Some of 2025's most successful games: Peak, Split Fiction, Arc Raiders, Clair Obscur: Expedition 33, Ready Or Not
Other major commercial successes include EA's Battlefield 6, Century Games' mobile title Kingshot, and Warhorse Studios' Kingdom Come: Deliverance II. During the year, remakes and remasters continued to play a vital role in bolstering publishers' development pipelines on console and PC as the industry looked to de-risk their content investments, especially at the high end. Ampere's research shows that remakes and remasters released across 2024 and 2025 accumulated 72.4 million players across Xbox, PlayStation and Steam, and that these players spent over $1.4bn on premium full games and in-game monetisation during that time.
Finally, UGC game platforms had a massive year, particularly Roblox. The huge scale of the platform and the virality of some of the biggest games of the year including Grow A Garden really underlined their potential to disrupt other storefronts and game platforms.
I wanted to mention three other key areas of industry activity here. First is the rapid evolution of more holistic franchise strategies by game IP holders seeking to get a bigger return on their investments. Most commentary is focused on TV and film adaptations – of which there have been some standout examples this year, including The Last Of Us Season 2 and A Minecraft Movie – and these are rapidly becoming more important strategic pillars to reach new audiences and drive engagement. Ampere's research measures the impact successful adaptations can have on existing game franchises and how these different forms of content can work together to build out the value of IP. Beyond these adaptations, publishers are getting more active in developing into other areas, including merchandising and cross-game collaborations to drive revenue opportunities and offset large content investments.
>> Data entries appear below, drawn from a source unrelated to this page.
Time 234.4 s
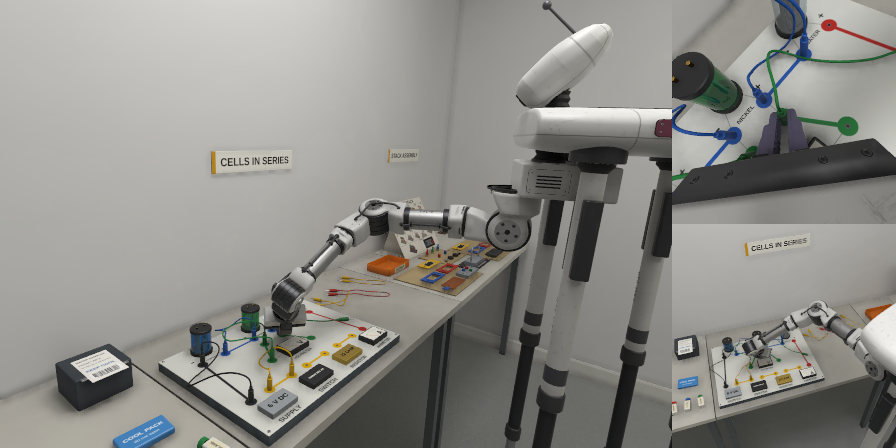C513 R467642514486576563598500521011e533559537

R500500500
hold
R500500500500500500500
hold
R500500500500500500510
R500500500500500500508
Second, the mobile game market has had another year of disruption as the native app stores are forced to become more open. Regulatory pressure and new platform policies in the EU and other regions have unlocked alternative app distribution channels, enabling major publishers to experiment with direct-to-consumer app stores, web-based billing and loyalty ecosystems. While these strategies don't necessarily grow overall market sizing, they do offer a route to higher margins. However, it does mean that gaming playerbases are becoming more fragmented, which brings its own challenges.
Finally, it would be wrong not to mention EA's huge $55bn acquisition by Saudi Arabia's Public Investment Fund and private equity. This is a watershed moment for the industry. For the PIF, aside from continuing with its general strategy to diversify away from Saudi Arabia's fossil-fuel economy, acquiring EA represents a massive moment for its sports, games and esports portfolio. This investment represents a step change in commitment. EA fits into the PIF's strategy of accumulating soft power through entertainment and sports and, because of this, the value EA offers Saudi Arabia cannot simply be measured by the company's financial performance. EA's sports games business, and its sponsorship of multiple football/soccer leagues globally, means it is a perfect vehicle for raising the profile of the country across the areas of sports, games and esports.